I can advise that since our last input to IPS, we have updated our BIOS with latest micro-codes and also updated our Windows 10 with the latest Microsoft updates. Several systems are now in test, some are running over 24 hours so far, and some already more than 48 hours. Maybe this is positive.

Anyways, any advice, suggestions or comments on this are appreciated.

Thanks.

jeffamstutz commented 4 years ago

I'm not sure what to do about this: we don't do anything special wrt what CPU is being used. We only activate code paths based on what ISA features are available (e.g. AVX/AVX2/AVX512), so I don't think there's anything we can do here. The app you are using (ospTutorialBouncingSpheres) was intended as a sample way of using the OSPRay API, as OSPRay is a library intended for application developers who want to embed interactive 3D rendering in their application. I would also imagine that 12+ hour rendering jobs (i.e. running our tutorial for that long) is better suited for Xeon-class server CPUs (w/ ECC memory, for example), but I am not an expert on those kinds of details.

johguenther commented 4 years ago

Just some idea: it could be a hardware issue like an insufficient power supply (which is triggered by heavy CPU use) or faulty memory. Your could try https://en.wikipedia.org/wiki/Prime95#Use_for_stress_testing or https://www.memtest86.com/ to double check.

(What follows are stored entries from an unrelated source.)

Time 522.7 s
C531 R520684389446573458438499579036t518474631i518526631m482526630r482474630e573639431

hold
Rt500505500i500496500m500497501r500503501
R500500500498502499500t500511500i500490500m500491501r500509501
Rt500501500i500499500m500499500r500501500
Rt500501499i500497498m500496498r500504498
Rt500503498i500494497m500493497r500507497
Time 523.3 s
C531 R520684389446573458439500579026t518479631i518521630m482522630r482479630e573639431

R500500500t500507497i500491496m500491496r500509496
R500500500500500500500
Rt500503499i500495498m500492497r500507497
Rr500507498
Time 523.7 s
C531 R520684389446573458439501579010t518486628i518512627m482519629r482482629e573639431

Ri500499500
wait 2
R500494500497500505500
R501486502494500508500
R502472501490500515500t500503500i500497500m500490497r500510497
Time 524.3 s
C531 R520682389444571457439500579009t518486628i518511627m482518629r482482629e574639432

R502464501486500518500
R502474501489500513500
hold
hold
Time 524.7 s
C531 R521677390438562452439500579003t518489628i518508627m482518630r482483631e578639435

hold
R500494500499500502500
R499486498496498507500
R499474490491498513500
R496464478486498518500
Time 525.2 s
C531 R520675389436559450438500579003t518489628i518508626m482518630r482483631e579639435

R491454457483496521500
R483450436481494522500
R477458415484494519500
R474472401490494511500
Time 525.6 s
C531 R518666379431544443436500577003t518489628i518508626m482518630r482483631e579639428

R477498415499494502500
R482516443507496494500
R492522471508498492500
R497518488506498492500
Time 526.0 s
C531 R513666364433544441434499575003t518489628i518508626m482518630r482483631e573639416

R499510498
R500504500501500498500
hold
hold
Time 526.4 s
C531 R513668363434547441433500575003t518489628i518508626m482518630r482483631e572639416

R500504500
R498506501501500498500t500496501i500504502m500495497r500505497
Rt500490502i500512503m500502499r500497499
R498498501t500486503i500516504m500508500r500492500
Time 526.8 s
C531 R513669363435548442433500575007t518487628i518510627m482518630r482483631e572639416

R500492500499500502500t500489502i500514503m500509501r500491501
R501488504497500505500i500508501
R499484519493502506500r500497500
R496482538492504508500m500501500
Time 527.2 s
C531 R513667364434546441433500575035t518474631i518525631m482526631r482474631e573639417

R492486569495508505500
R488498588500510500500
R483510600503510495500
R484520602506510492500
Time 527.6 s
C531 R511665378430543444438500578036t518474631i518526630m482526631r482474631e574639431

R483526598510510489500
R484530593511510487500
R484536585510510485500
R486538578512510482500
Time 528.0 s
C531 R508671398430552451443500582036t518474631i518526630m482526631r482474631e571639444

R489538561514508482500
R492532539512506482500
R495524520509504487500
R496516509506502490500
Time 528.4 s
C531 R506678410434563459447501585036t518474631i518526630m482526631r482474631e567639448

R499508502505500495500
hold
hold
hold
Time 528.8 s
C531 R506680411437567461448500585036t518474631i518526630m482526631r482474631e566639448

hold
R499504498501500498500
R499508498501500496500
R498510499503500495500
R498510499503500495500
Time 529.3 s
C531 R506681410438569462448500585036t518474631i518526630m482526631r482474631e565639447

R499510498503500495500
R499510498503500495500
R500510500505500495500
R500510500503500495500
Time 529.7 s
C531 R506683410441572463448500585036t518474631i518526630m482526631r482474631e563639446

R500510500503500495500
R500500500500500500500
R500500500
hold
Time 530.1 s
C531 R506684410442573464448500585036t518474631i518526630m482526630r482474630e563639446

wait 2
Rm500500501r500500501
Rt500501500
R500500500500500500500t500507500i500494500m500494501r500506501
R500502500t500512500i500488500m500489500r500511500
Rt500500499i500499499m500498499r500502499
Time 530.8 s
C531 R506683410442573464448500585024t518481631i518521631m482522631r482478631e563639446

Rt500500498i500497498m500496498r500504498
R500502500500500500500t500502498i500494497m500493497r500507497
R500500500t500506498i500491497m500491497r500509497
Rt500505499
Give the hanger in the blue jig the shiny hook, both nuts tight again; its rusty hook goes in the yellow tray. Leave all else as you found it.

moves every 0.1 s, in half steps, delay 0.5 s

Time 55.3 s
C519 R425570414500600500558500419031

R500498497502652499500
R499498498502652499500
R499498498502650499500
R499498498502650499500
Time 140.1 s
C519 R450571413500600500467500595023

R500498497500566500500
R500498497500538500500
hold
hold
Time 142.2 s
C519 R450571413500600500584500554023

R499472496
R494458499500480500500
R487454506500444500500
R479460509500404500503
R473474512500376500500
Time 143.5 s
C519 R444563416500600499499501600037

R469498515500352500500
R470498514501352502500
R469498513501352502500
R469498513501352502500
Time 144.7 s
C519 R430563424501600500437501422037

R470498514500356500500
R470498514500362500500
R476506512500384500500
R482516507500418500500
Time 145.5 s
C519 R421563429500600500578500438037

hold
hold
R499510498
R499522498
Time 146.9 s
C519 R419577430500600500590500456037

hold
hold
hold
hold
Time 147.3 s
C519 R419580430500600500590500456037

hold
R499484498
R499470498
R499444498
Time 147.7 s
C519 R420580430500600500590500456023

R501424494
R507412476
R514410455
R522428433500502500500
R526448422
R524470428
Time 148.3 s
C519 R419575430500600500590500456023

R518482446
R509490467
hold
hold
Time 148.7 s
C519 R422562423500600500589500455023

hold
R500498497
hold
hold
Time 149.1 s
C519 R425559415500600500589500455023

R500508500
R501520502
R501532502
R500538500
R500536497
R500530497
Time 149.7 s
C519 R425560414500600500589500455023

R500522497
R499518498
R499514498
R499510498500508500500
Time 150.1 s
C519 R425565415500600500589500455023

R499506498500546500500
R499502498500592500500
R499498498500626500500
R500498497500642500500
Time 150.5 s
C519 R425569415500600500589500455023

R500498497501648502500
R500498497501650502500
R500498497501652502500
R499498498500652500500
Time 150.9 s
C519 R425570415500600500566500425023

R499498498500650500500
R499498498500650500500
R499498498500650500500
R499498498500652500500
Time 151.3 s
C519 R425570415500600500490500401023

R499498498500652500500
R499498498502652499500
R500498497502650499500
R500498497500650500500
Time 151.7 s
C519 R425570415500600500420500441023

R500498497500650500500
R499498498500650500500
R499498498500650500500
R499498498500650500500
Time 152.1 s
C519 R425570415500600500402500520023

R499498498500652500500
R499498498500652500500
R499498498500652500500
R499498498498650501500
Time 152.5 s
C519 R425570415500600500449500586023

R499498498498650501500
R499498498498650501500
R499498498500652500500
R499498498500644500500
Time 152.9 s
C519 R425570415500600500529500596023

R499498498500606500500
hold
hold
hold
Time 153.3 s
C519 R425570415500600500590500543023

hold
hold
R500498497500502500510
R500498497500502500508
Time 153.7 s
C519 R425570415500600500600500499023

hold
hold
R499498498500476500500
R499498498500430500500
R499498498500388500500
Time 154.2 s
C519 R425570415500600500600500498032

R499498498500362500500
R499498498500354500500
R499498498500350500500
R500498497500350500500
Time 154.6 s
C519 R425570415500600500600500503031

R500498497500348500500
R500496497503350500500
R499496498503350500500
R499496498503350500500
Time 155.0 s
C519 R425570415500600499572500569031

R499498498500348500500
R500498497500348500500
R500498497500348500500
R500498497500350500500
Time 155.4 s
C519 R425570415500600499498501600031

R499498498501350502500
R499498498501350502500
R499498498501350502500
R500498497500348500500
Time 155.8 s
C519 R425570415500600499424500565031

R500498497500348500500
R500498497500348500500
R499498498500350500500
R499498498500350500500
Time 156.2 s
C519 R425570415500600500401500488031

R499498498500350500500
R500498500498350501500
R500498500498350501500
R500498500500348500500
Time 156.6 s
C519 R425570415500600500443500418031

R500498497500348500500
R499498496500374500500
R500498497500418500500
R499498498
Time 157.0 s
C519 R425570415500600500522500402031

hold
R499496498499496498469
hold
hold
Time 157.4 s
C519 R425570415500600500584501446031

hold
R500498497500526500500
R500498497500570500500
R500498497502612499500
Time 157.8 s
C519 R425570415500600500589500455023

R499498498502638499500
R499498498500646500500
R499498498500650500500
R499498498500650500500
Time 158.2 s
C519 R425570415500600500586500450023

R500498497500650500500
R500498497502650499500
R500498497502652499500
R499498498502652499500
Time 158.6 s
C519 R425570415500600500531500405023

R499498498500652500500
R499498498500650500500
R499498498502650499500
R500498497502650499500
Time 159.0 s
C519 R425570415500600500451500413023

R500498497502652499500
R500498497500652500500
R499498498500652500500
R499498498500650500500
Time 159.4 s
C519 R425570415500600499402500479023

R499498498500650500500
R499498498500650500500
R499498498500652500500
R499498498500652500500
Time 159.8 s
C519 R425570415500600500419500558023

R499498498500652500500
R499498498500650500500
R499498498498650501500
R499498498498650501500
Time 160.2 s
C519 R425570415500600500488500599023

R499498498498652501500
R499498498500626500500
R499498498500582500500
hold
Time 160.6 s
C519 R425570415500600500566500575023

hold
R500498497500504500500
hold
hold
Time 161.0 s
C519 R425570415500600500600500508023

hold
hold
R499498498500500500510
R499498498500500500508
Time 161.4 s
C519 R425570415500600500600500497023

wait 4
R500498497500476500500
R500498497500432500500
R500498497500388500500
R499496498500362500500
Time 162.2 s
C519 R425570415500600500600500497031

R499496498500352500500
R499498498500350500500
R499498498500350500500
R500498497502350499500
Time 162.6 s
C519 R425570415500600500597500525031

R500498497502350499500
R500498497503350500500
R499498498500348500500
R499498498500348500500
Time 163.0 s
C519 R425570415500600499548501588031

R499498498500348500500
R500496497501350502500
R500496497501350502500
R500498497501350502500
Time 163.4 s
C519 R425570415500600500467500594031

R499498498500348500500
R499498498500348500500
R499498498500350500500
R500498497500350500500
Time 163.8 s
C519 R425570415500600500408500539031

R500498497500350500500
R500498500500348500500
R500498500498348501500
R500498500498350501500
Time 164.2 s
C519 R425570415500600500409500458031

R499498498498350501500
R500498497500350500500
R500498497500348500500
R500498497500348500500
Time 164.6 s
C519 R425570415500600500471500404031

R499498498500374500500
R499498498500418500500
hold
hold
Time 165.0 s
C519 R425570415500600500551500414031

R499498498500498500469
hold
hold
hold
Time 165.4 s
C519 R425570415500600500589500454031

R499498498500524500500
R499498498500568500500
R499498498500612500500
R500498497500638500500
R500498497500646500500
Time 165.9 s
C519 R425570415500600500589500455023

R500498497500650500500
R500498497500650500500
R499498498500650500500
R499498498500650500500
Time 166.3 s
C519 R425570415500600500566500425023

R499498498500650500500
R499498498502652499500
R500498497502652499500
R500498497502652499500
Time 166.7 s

Micros-DJB commented 4 years ago

To jeffamstutz - thanks for the insights into what can or can't be done within this app/group. I was not really expecting that there would be much that could be done, but was following up on the Intel Premiere Support group's suggestion.

We did in fact find a glitch in the IMVP8 power supply when operating under extreme switching conditions, and made adjustments to the power supply chipset compensation network which solved the spontaneous reboot. So the comments by johguenther were definitely in the ballpark.

Sorry to not have updated sooner, and thanks for the consideration to the issue and the suggestions provided.